The researchers also wanted to see if they could get people to see colors in the dark. They designed the lenses to distinguish between different parts of the infrared spectrum by color. For example, 980 nm infrared became blue, 808 nm turned red, and 1532 nm showed up as green. This approach could help users read invisible codes or even help people with color blindness. Essentially, it could get people to see colors they can’t naturally see.
Still, there are limits. The lenses currently only detect powerful, narrow-band infrared sources, like LEDs. That’s why participants couldn’t read a book or recognize facial features in low-light rooms. The lenses scatter light too much to provide detail.
The eyes of tomorrow
The idea of getting people to see in the dark is an audacious one. For decades, night vision has been used to give soldiers a spectral edge. Today, it guides drones, satellites, and telescopes.

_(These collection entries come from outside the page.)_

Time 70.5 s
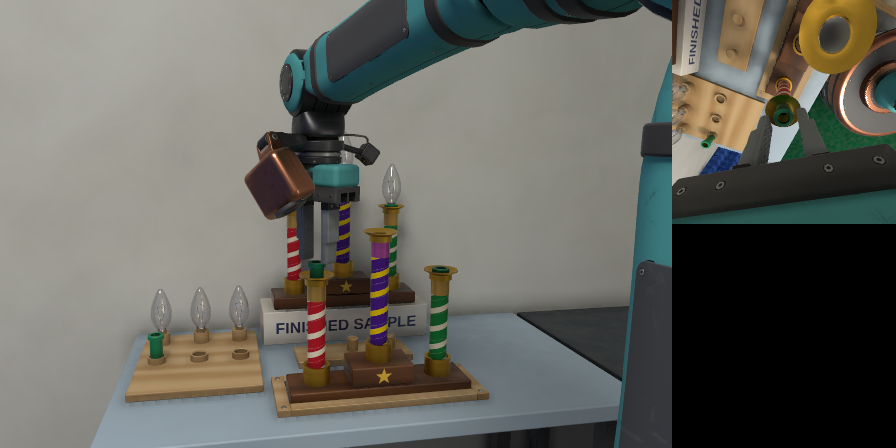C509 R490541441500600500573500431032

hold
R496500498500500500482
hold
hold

Now, researchers want to bring it into everyday human perception; and there are some very exciting applications.
Imagine firefighters navigating smoke-filled buildings without bulky masks. Imagine surgeons seeing heat differentials in living tissue, or hikers spotting lost trail companions in the dark. We might even see civilians with color blindness gaining a fuller spectrum of sight. All of the things we can achieve with spectral cameras (which are already pretty amazing), we could soon do with our naked eyes (and contact lenses). The sci-fi eyes of the future may soon be coming.
But to get there, scientists must solve major engineering puzzles. Enhancing spatial resolution, boosting sensitivity to lower light levels, and ensuring long-term safety of nanomaterials are just a few. If successful, though, the rewards could be transformative.
The study was published in Cell.